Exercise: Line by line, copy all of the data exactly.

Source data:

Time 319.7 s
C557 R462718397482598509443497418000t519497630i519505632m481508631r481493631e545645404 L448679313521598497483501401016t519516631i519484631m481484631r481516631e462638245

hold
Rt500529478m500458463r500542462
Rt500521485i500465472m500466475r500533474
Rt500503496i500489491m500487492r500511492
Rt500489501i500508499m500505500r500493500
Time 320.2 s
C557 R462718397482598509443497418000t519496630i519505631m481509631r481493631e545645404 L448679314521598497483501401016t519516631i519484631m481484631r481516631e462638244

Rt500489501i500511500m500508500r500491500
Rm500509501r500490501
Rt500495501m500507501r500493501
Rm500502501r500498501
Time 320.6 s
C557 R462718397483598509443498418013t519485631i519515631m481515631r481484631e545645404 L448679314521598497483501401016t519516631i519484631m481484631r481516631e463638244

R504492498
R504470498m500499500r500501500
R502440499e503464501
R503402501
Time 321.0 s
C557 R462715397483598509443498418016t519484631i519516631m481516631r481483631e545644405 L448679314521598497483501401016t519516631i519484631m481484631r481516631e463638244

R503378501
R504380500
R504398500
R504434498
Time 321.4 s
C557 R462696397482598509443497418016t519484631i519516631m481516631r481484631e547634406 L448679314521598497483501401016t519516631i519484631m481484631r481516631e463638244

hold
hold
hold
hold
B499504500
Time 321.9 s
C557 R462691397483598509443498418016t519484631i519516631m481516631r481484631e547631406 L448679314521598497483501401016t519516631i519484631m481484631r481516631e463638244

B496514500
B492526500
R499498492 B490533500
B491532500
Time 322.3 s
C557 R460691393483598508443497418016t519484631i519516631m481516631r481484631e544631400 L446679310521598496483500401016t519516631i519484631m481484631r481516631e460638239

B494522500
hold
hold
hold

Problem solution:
Time 319.7 s
C557 R462718397482598509443497418000t519497630i519505632m481508631r481493631e545645404 L448679313521598497483501401016t519516631i519484631m481484631r481516631e462638245

hold
Rt500529478m500458463r500542462
Rt500521485i500465472m500466475r500533474
Rt500503496i500489491m500487492r500511492
Rt500489501i500508499m500505500r500493500
Time 320.2 s
C557 R462718397482598509443497418000t519496630i519505631m481509631r481493631e545645404 L448679314521598497483501401016t519516631i519484631m481484631r481516631e462638244

Rt500489501i500511500m500508500r500491500
Rm500509501r500490501
Rt500495501m500507501r500493501
Rm500502501r500498501
Time 320.6 s
C557 R462718397483598509443498418013t519485631i519515631m481515631r481484631e545645404 L448679314521598497483501401016t519516631i519484631m481484631r481516631e463638244

R504492498
R504470498m500499500r500501500
R502440499e503464501
R503402501
Time 321.0 s
C557 R462715397483598509443498418016t519484631i519516631m481516631r481483631e545644405 L448679314521598497483501401016t519516631i519484631m481484631r481516631e463638244

R503378501
R504380500
R504398500
R504434498
Time 321.4 s
C557 R462696397482598509443497418016t519484631i519516631m481516631r481484631e547634406 L448679314521598497483501401016t519516631i519484631m481484631r481516631e463638244

hold
hold
hold
hold
B499504500
Time 321.9 s
C557 R462691397483598509443498418016t519484631i519516631m481516631r481484631e547631406 L448679314521598497483501401016t519516631i519484631m481484631r481516631e463638244

B496514500
B492526500
R499498492 B490533500
B491532500
Time 322.3 s
C557 R460691393483598508443497418016t519484631i519516631m481516631r481484631e544631400 L446679310521598496483500401016t519516631i519484631m481484631r481516631e460638239

B494522500
hold
hold
hold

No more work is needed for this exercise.